金平糖がなくても逃げ足の速さだけは折り紙付きなので、何とかなるには何とかなりそうだ。ミコトからの信用が底辺に位置しているのが笑えてくるが。
ミコトは手を叩くと、
「話は以上じゃ。さっさと飯を終わらせて宿屋の開店準備をするのじゃ」
「「「「「はい、ミコト様!!」」」」」
従業員たちは再び直角のお辞儀を見せると、慌てた様子で食事に戻った。これからまた忙しい時間がやってくると考えただけで憂鬱な気分になる。
「アタシらは適度に過ごすかな」
「適度に過ごせるといいねぇ」
「金平糖ってちょっとだけ食べちゃダメかな、ちょっとだけでも」
「ちょっぴりならいいのでは?」
「ハルちゃん、ショウちゃン♪ 言った側から危険な道に足を踏み入れるんじゃないわヨ♪」
慌てて白米を口に詰め込む他の従業員たちをよそに、ユフィーリアたち問題児はゆっくりと食事を堪能するのだった。
《登場人物》
【ユフィーリア】金平糖はコーヒーとか紅茶に入れて楽しむ派。砂糖の塊だし、角砂糖を入れるより見た目がいいよな。

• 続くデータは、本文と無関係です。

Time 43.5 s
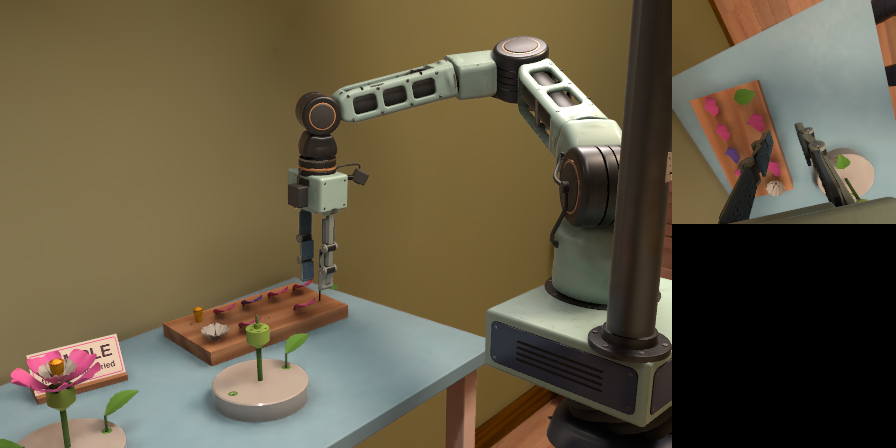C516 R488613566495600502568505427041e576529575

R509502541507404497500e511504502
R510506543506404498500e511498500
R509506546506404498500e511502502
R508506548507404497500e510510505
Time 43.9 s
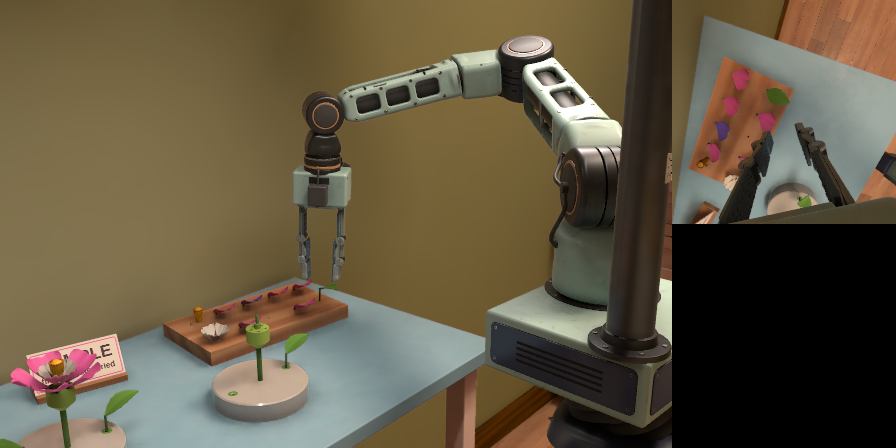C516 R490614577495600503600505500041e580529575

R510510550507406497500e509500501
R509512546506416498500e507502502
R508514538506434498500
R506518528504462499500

【エドワード】金平糖は自然と手が伸びちゃう派。ぽりぽりといつのまにか食べてる、砂糖の塊なのに。
【ハルア】金平糖を一気に口へ詰め込んでリスのように食べるのが好き。あのトゲトゲが痛気持ちいい。
【アイゼルネ】娼婦時代に金平糖を送られた時は貴重な糖分として補給していた。瓶詰めの金平糖は思わず買っちゃうかもしれない。

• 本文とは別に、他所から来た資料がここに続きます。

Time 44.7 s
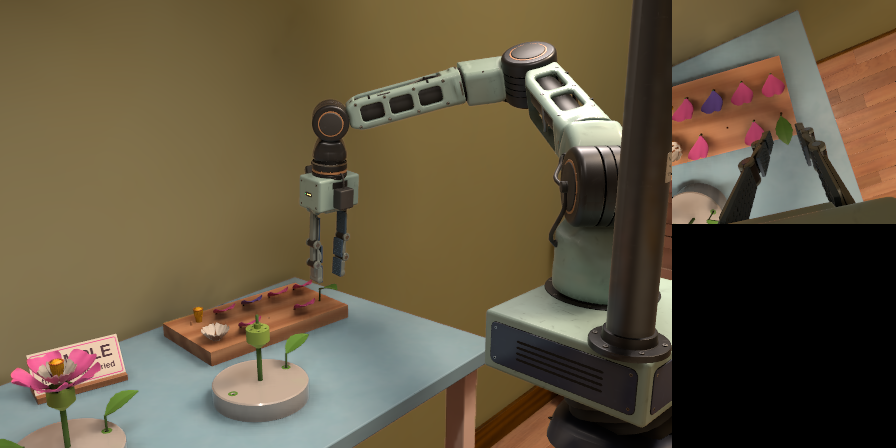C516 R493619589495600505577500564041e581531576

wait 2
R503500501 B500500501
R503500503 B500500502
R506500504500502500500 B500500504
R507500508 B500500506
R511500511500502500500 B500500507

【ショウ】クラスメイトから金平糖の小袋をもらってから美味しさに気づいた甘党。ヴァラール魔法学院に来てから口いっぱいに金平糖を詰めて食べるという夢が叶ったが、やっぱり一粒ずつ食べたい。
【ミコト】蛇の姿を持つ水を司る神。従業員から怖がられているが、まあいい経営者。問題児から蛇口神様とか呼ばれている。